Ramifications for Pharmaceutical and Biotech Patent Owners of the US-Australia Free Trade Agreement

The legislation implementing the Australia/US Free Trade Agreement ("FTA") came into force on 1 January 2005. The implementing legislation makes certain consequential amendments to Australia's Therapeutic Goods Act 1989 which establishes a regime designed to dissuade owners of suspect pharmaceutical patents from commencing patent infringement proceedings against alleged infringers. This has been referred to as "patent evergreening" and is intended to cover the practice whereby the term of pharmaceutical patents is, effectively, extended by obtaining the grant of dubious patents in respect of new indications, new formulations or new types of presentations relating to an originally patented pharmaceutical substance. These provisions have been highly controversial and have drawn adverse comment from the US trade negotiator. The US position is that it will monitor how this new regime operates in practice. No doubt, if it is perceived to be adverse to US pharmaceutical companies interests further steps may be taken by the US to have these provisions removed from the Therapeutic Goods Act. Until that time, however, the following provisions apply in relation to the enforcement of pharmaceutical patents in Australia;

Generic Certification

The registration or listing of therapeutic goods (but not devices) is now contingent upon the applicant giving one of two alternative forms of certificate:

1. a s26B(1)(a) certificate
   
   
   that the applicant, acting in good faith, believes on reasonable grounds, that it is not, and will not, market a therapeutic good in a manner, or in circumstances, that would infringe a valid claim of a registered patent
   
   
   or
   
   
   
2. a s26B(1)(b) certificate

that;

• a patent has been granted that covers the applicant's therapeutic good;
• the applicant will market its product during the term of that patent; and
• the applicant has given the patentee notice of its application for listing or registration of a therapeutic good.

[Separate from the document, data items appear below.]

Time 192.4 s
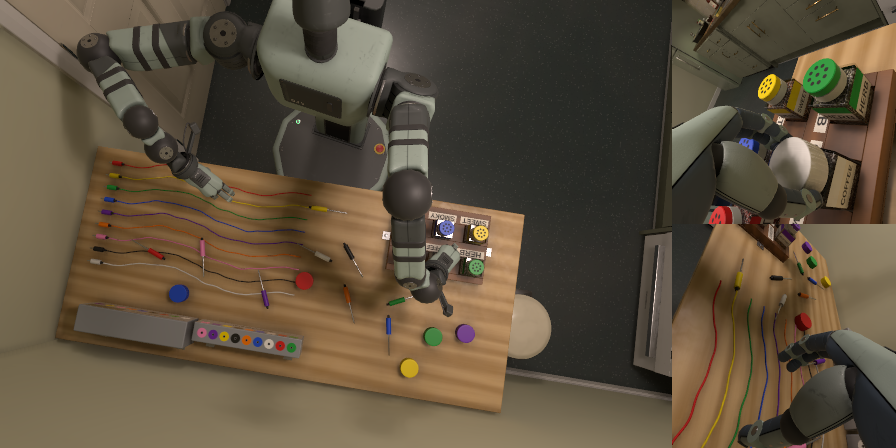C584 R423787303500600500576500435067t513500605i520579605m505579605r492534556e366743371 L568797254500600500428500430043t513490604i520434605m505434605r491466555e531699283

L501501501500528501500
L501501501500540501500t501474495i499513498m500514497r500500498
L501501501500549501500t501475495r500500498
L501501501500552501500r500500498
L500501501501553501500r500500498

This new form of mandatory certification is likely to require a generic applicant for the listing or registration of a therapeutic good to have patent searches conducted and to obtain legal advice in relation to whether or not the good infringes or is likely to infringe any patent which has been identified as being of potential relevance. If the applicant provides a certificate that is false or misleading in any material particular that applicant will be guilty of a criminal offence (currently A$110,000 for an individual and A$550,000 for a corporation).

Patentee Certification

A patentee of a pharmaceutical patent is now required, before issuing any proceedings for patent infringement, to certify that the proceedings;

1. are to be commenced in good faith;
2. have reasonable prospects of success; and
3. that the proceedings will be conducted without unreasonable delay.

The maximum penalty for a patentee providing a certificate which is false or misleading in any material particular is A$10million

Interlocutory Injunctions

If the applicant for registration or listing of a therapeutic good gives certification under s26B(1)(b) and the patentee provides its own certification as set out above and then initiates infringement proceedings and obtains an interlocutory (pre-trial) injunction then, if the proceedings are subsequently discontinued by the patentee without the consent of the applicant or the proceedings are subsequently dismissed, the patentee may be ordered to pay compensation for any loss incurred by the Commonwealth, State or Territory Government as a result of the grant of the injunction. In addition, the patentee may be ordered to pay compensation to the alleged infringer on the basis of an account of the gross profits of the patentee during the period of the interlocutory injunction, without requiring the alleged infringer to establish or quantify any loss.